Обобщение этих весьма разнородных эмпирических данных позволяет сформулировать основные функции территориальности в жизнедеятельности человека:
-
обозначение социальной идентичности (статуса в группе);
-
возможность контролировать интенсивность социальных контактов;
-
возможность контролировать поток информации;
-
возможность защититься от сверхсильной стимуляции среды и вторжений;
-
возможность конструктивной деятельности;
-
возможность психологической реабилитации.
3.2.4. Суверенность личных вешей
Следующее измерение, возникающее с развитием манипуляций, — мир вещей (артефактов), которые обозначают потребности и предпочтения людей. Предметы представляют собой текст, иносказательное сообщение другим людям о себе. Можно говорить об особом «вещном» языке коммуникаций, который для многих людей является основным.
Проблемы присвоения вещей и материальной депривации затрагивались в работах У. Джемса, К. Лоренца, И. Альтмана, К. Лийк, М. Голан, X. Хефта, Дж. Вулвилла, А. Ланга, М. Чикзентмихали и Е. Рохберг-Хальтона, Н. Камптпер, С. Кляйне и С. Бейкер [63; 130; 302; 124; 335; 340; 315; 355; 320; 345; 348; 132; 254]. Личные предметы как психологически значимый объект традиционно изучались историей материальной культуры, а в рамках нашей науки, к сожалению, им не уделялось достаточного внимания. В отечественной традиции вещи рассматриваются традиционно как орудия деятельности. Между тем функции вещей намного более разнообразны. Вещи также обладают разной степенью интимности по отношению к их владельцу. Например, имение или яхта, по мнению У. Джемса, служат поддержанию статуса в большом социуме, в то время как одежда — это символ эмоциональной защищенности и личной идентичности.
В мировой культуре, особенно в эпосе, символический смысл посланий на языке вещей рассматривался всегда как особо выразительный, обладающий многими нюансами. Так, например, В. А. Лапшин в своем литературоведческом исследовании показал, что «вещный мир» в контексте художественной литературы может рассматриваться как предисловие к со-общению. Притчи и народные сказки давно используют этот язык [115]. Вещи могут отражать меру самоуважения и духовной развитости субъекта («Вау-импульс» у В. Пелевина), а могут участвовать в открытии экзистенциальных сущностей и предназначения в жизни (в произведениях Дж. Р. Р. Толкиена это кольцо как символ власти («Властелин колец»), звездочка как знак избранности и личной ответственности («Кузнец из Большого Вуттона»).

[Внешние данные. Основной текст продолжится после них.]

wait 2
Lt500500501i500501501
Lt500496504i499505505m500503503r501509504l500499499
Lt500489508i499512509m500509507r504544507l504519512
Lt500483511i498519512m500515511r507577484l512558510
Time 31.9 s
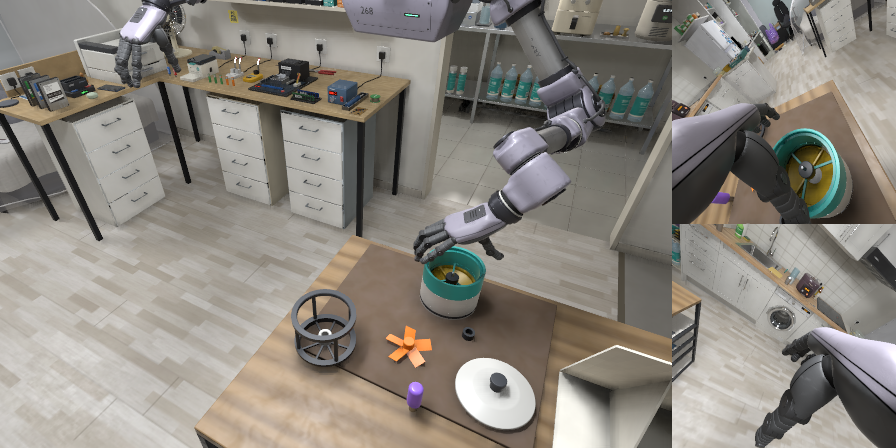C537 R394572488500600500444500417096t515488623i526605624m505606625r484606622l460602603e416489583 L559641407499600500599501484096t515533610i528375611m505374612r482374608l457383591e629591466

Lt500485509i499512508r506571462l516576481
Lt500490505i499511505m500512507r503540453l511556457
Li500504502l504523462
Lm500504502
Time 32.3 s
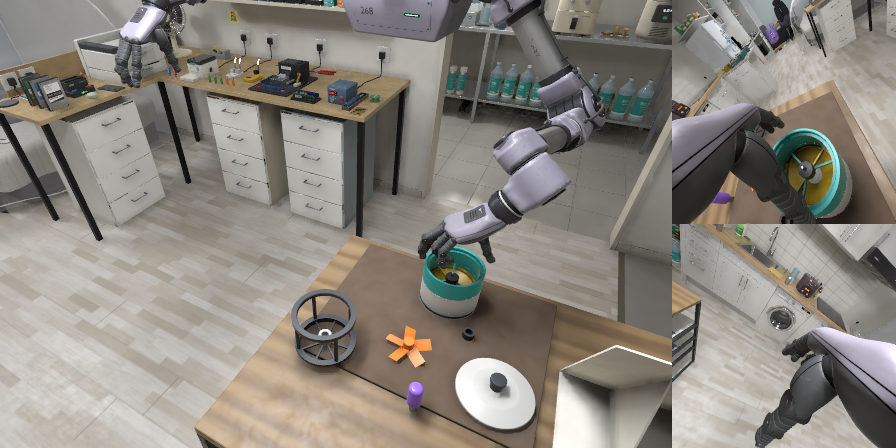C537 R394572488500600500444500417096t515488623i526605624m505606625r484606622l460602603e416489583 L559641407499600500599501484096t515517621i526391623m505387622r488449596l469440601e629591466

Особо важными личными предметами, на что обращали внимание еще У. Джемс и Д. Н, Узнадзе, являются детали одежды [1, 62]. Если мы вновь обратимся к эпосу, то отметим популярность символического использования этих образов для описания психологических и экзистенциальных событий. Например, Царевна-Лягушка (очевидно переживающая кризис идентичности) просит не выбрасывать лягушачью шкурку (очевидно являющуюся эмоциональным ресурсом и обеспечивающую преемственность состояний идентичности) во время ее отсутствия, однако любящий муж в нетерпении видеть ее только и исключительно Царевной пренебрегает просьбой и сжигает шкурку в печке. Последствия известны — поступок расценивается как грех, как насилие, а сам он должен для возвращения ситуации в исходное состояние стоптать семь пар железных сапог и съесть семь железных хлебов. Параллели между экологичным и ненасильственным общением и нарушением приватности очевидны — но проблема и ставится, и разрешается метафорически, в форме вещных посланий.
В другой известной сказке с блуждающим сюжетом, «Двенадцать лебедей», сестра вяжет братьям рубашки из крапивной пряжи.